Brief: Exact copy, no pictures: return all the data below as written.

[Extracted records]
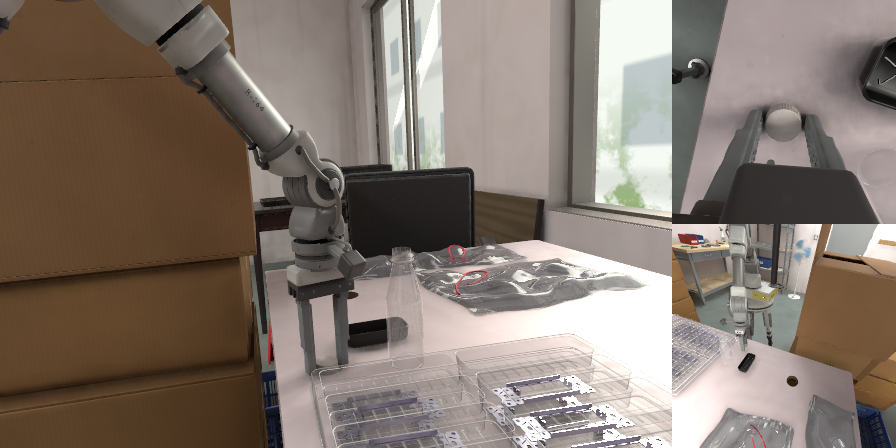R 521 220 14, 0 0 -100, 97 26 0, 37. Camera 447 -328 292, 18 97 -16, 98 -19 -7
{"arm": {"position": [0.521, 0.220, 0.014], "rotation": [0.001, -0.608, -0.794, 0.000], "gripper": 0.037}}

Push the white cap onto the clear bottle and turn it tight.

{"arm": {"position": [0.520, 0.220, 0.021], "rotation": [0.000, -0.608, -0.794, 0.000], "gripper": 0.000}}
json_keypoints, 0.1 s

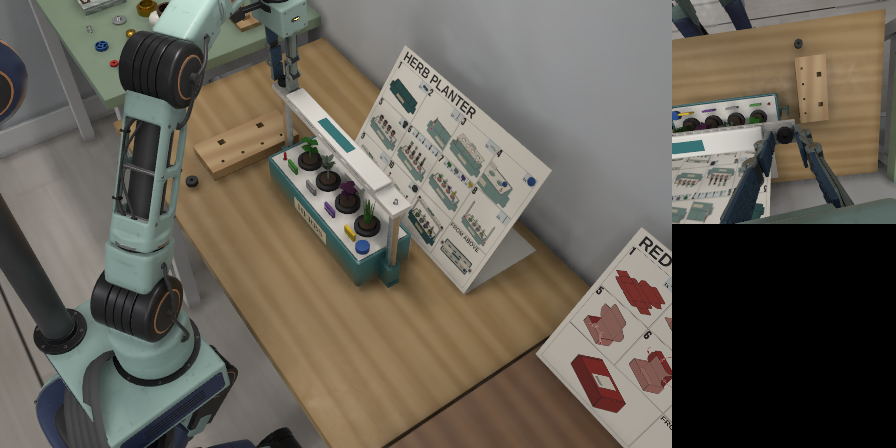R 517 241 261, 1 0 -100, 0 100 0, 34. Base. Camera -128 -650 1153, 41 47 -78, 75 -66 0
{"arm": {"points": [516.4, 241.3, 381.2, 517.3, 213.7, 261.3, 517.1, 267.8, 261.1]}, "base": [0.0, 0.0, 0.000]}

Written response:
R 521 220 14, 0 0 -100, 97 26 0, 37. Camera 447 -328 292, 18 97 -16, 98 -19 -7
{"arm": {"position": [0.521, 0.220, 0.014], "rotation": [0.001, -0.608, -0.794, 0.000], "gripper": 0.037}}

Push the white cap onto the clear bottle and turn it tight.

{"arm": {"position": [0.520, 0.220, 0.021], "rotation": [0.000, -0.608, -0.794, 0.000], "gripper": 0.000}}
json_keypoints, 0.1 s

R 517 241 261, 1 0 -100, 0 100 0, 34. Base. Camera -128 -650 1153, 41 47 -78, 75 -66 0
{"arm": {"points": [516.4, 241.3, 381.2, 517.3, 213.7, 261.3, 517.1, 267.8, 261.1]}, "base": [0.0, 0.0, 0.000]}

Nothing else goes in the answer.